En l’espèce, il est constant que Mme [W] a été initialement placée en arrêt de travail, du jour de la survenance de l’accident le 12 août 2018 jusqu’au 19 août 2018. Par la suite, son arrêt de travail a été prolongé à plusieurs reprises, et elle s’est trouvée en arrêt ininterrompu du 12 août 2018 jusqu’au 4 juillet 2020.
La société [12] conteste l’imputabilité des arrêts prescrits à Mme [W] au motif que le médecin-conseil mandaté par ses soins a relevé qu’un lumbago aigu nécessite « des soins et un arrêt de travail qui ne doivent pas excéder les 45 jours ».
Cependant, la durée théorique d’arrêt préconisé dans des cas similaires ne tient donc pas compte des données spécifiques relatives à Mme [W].
De même, comme indiqué précédemment, l’avis du docteur [S] n’est pas susceptible de remettre en cause les conclusions du docteur [U] puisqu’il s’agit d’une expertise menée dans le cadre d’une autre procédure, sans aucun lien avec la situation de Mme [W].
De son côté, après avoir pris connaissance du dossier médical de Mme [W], l’expert a conclu que l’ensemble des arrêts de travail sont imputables à l’accident du 12 août 2018, malgré l’existence d’un état pathologique pré-existant.
Ainsi, au regard des éléments qui précèdent, et notamment des conclusions du rapport d’expertise, la société [12] ne parvient pas à écarter la présomption d’imputabilité des arrêts de travail prescrits à Mme [W] à la suite de l’accident du travail du 12 août 2018.
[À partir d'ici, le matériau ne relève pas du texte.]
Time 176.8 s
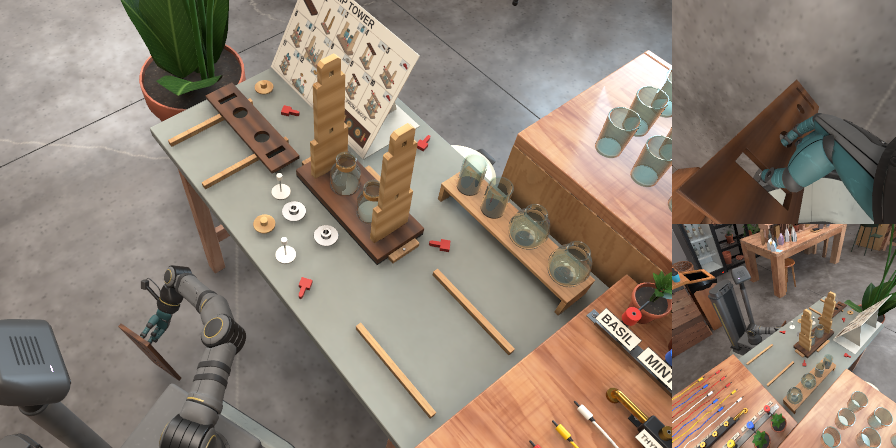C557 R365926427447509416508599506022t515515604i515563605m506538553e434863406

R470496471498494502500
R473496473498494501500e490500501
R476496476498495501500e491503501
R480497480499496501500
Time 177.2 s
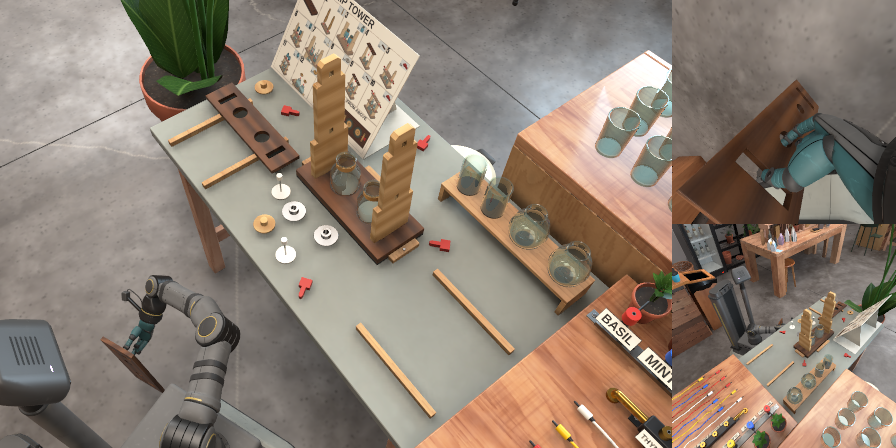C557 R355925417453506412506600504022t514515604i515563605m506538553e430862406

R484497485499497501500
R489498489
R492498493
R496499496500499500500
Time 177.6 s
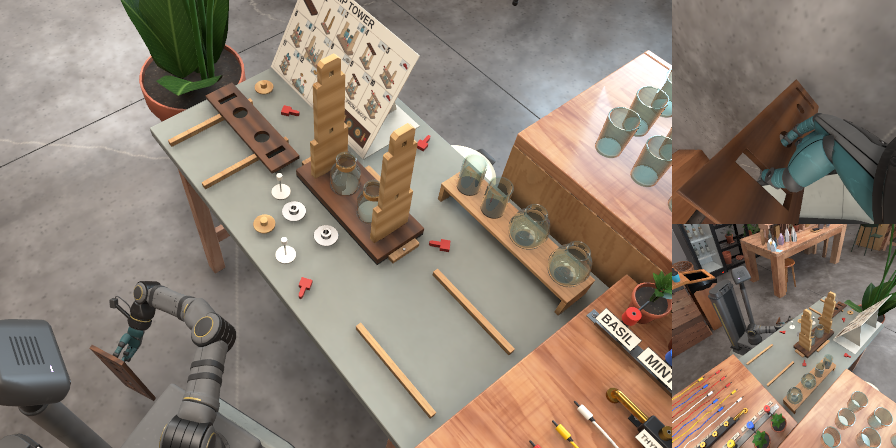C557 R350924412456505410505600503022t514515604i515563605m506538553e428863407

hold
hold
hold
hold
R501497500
En conséquence, le jugement entrepris est confirmé en ce qu’il a rejeté la demande d’inopposabilité présentée par la société [12].
SUR LES DEMANDES ACCESSOIRES
La société [12] étant la partie perdante à la procédure, elle est condamnée aux seuls dépens de première instance engagés à compter du 1er janvier 2019, comprenant le coût de l’expertise judiciaire, le jugement entrepris étant infirmé sur ce point pour tenir compte de cette précision.
La société est en outre condamnée aux dépens d’appel.
PAR CES MOTIFS,
La cour,
CONFIRME le jugement entrepris du 21 avril 2023 du pôle social du tribunal judiciaire de Metz, sauf en ses dispositions sur les dépens,
Statuant à nouveau et y ajoutant,
CONDAMNE la SASU [12] aux dépens de première instance engagés à compter du 1er janvier 2019, comprenant notamment les frais d’expertise médicale,
CONDAMNE la SASU [12] aux dépens d’appel.